Njoku, A. (2023). Modernization of the African Culture: The Town Crier and Gender in Patrick Naagbanton’s Writings. Journal of Gender and Power, 20(2), 49–69. https://doi.org/10.14746/jpg.2023.20.2.10

Abstract

African oral tradition and literature has been relegated to the background and termed inferior because it is erroneously misconceived by the West whose written culture and civilization is presumably superior. African writers have to mobilize their intellectual energy to disprove the West by enriching their writings, culture and heritage. Again, the modern African nation especially the Nigerian nations’ state is fraught with violence and injustice and therefore remains a dangerous place for creative writers, activists and investigative journalists who fictionalize realities and engage in human rights campaigns. The town crier is a character in a traditional stage that disseminates information by going around with a beaten gong. Can we assign the role of this town crier to contemporary writers, activists and journalists? This paper made enquiry into this question by following a qualitative research approach and by studying Naagbanton’s writings, using Viktor Shklovsky’s defamiliarisation technique as well as Susan Andt’s reformist feminism.
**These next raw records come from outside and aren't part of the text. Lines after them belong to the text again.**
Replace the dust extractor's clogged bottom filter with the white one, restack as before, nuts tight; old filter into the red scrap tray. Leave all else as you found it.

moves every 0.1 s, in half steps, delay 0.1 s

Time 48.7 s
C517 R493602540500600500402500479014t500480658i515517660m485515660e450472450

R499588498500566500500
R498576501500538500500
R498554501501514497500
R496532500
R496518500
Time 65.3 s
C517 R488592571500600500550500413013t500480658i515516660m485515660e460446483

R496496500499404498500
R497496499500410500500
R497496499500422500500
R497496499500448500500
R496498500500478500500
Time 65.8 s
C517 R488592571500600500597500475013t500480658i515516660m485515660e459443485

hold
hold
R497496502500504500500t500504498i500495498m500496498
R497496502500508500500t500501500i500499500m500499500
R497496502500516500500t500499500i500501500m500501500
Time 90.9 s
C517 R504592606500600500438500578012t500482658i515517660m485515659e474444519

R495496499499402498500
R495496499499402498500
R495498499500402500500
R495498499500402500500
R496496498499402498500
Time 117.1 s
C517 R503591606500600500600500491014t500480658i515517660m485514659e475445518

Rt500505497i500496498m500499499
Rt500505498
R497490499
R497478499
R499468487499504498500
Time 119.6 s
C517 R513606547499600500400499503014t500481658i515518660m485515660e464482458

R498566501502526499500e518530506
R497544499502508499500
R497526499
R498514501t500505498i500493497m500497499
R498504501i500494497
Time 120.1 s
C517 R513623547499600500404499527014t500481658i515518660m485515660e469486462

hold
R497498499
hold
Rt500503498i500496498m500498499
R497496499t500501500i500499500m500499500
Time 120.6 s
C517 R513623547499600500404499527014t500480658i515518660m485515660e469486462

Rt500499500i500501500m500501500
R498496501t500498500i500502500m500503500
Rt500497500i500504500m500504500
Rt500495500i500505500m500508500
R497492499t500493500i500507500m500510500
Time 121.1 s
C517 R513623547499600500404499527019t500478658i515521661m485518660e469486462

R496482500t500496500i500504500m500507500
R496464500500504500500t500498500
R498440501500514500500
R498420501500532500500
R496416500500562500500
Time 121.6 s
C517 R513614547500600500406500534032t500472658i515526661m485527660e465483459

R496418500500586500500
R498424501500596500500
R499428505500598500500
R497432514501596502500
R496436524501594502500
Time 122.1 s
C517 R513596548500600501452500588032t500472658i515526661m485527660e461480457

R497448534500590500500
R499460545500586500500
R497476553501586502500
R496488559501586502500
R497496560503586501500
In the end, it discovered that the author has revived the African town crier culture and given it a modern outlook and the primordial town crier now has reincarnated in ace creative writers, activists and journalists who are the current advocates of information, equity and justice and who, for attesting to the truth, run great risks in the hand of state apparatus and machinery of violence like the police, the army and the State Security Services (SSS). The paper further discovered that the town crier motif in African culture now finds a new voice at the global setting in Naagbanton’s works, taking both male and female gender, and that most exponents of justice, truth and equity are masked town criers. It recommends that aspects of African ancient culture should be rehabilitated to meet new trends and modern universal standards.